Perspective The Tattoo

The agony of college essays…


BRISTOL, Connecticut, U.S.A. — When did anyone care how long my parents have been permanent residents of Connecticut? Well, apparently UConn does.
I’m caught in that uber-stressful stage in most high school seniors’ lives called “Applying to College.”
There’s that confusing task of deciding whether you should begin your insanity two months premature and apply for early decision to your childhood dream school, or take the SAT…again.
And there’s filing through all those college viewbooks you’ve gotten which all look the same at around midnight.
But the worst, yet critical, task of getting into college is applying.
First, you have to request an application from all the colleges you’re interested in, which means filling out dozens of online forms, or making calls to admissions offices, all of whom request the same old thing: your name, address, social security (optional), and major of choice, to name just a few.
Some colleges are kind enough to send you an application without even asking, but I’m always wary of schools that desperate.
And after three or four weeks, you get these large envelopes that never fit in your mailbox correctly from the colleges you’ve begged to.
Sometimes, they’ll send you two or three of the same oversized paper package, one with an application, and another with a bigger viewbook or prospectus.
Well, you now have your application, or maybe you don’t, because your request is still rotting on the admissions computer, but let’s assume you do.
Inside each application is the same hassle you went through to get your form in the first place.
You’ll need yet again to provide your name, your address, your major of choice, and so forth.
But added to the same repetitive stuff you’ve been filling out all summer and fall, are more useless if not annoying questions.
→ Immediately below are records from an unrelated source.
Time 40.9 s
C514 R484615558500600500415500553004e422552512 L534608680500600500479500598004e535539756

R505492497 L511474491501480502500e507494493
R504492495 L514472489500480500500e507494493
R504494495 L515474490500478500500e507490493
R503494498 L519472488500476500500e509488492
They need to know your your parents’ names, any alumni in the family, your (lack of) participation in school and out of school, awards, essays, recommendations. They’re all there.
Sure, they’re crucial, but for the less organized of seniors, applying means rummaging through your messy room looking for test result sheets, certificates, report cards, and medals to brighten up your resume.
This is before you realize your school keeps track of everything that has happened to you in school in the form of a transcript. And, that you’ll need to probably pay money to send your SAT scores out to colleges that you haven’t already, because it’s not enough for admissions to take your word for it in the application.
Then there’s those recommendation letters you’ll need to get from your teachers.
It’s tragic payback if you spared no teachers in your relentless tomfoolery. If you still can, be nice or at least tolerable to at least one teacher.
Be prepared though, because they’re going to need a list of your activities, awards, and other accomplishments, which means you’ll have to rummage first, ask later.
Oh, and those horrible essays.
There’s those vague prompts that ask you to write anything about yourself.
You know they’re looking for that stage in your life where you grew up and became a mature, responsible adult who can write with good grammar, which of course never happened.
Or maybe they’ll have those specific questions that deal with your “life’s goals” or “page 271 in your unpublished autobiography” or “the person who’s influenced you the most.”
In reality, your worldly topic is how cool Amsterdam is because they legalized
marijuana, or how on page 271, you’d probably talk about how you hooked up
with your best friend’s girlfriend, or that the most influential person in
your life is your drinking buddy.
But of course, we all write about how we want to become president of the United States, or how we dealt with when we discovered the world isn’t filled with white teenagers, or how Jack Kerouac fits into your beatnik lifestyle.
Eventually, it’s that false image of yourself that colleges love to reject.
But, hey, something is better than nothing, which is what you’ve done all through high school.
Once your piles of papers are all filled out, there’s one last hurdle: giving it to the guidance counselors.
There’s only one person who has it worse off than you at this point — your counselor. They’ll take your applications and fix all your spelling mistakes, find and print out
your transcript and list of activities, write their own letter of recommendation, fill out their own forms, and then have the task of mailing an application to California from Connecticut in two days or less. Even worse, they’ll do it ten times over everyday.
God forbid high school procrastinators would change their ways in their senior year and submit their application way before deadline. That’d be unnatural.
After you’ve done all you can, I assume you wait in total agony to find out whether you really had all the right stuff for that dream school, or any of the schools you filled in applications for.
I wouldn’t know, as it hasn’t happened yet, but you’ll hear from me when it does.

Mike Nguyen is a Reporter for Youth Journalism International.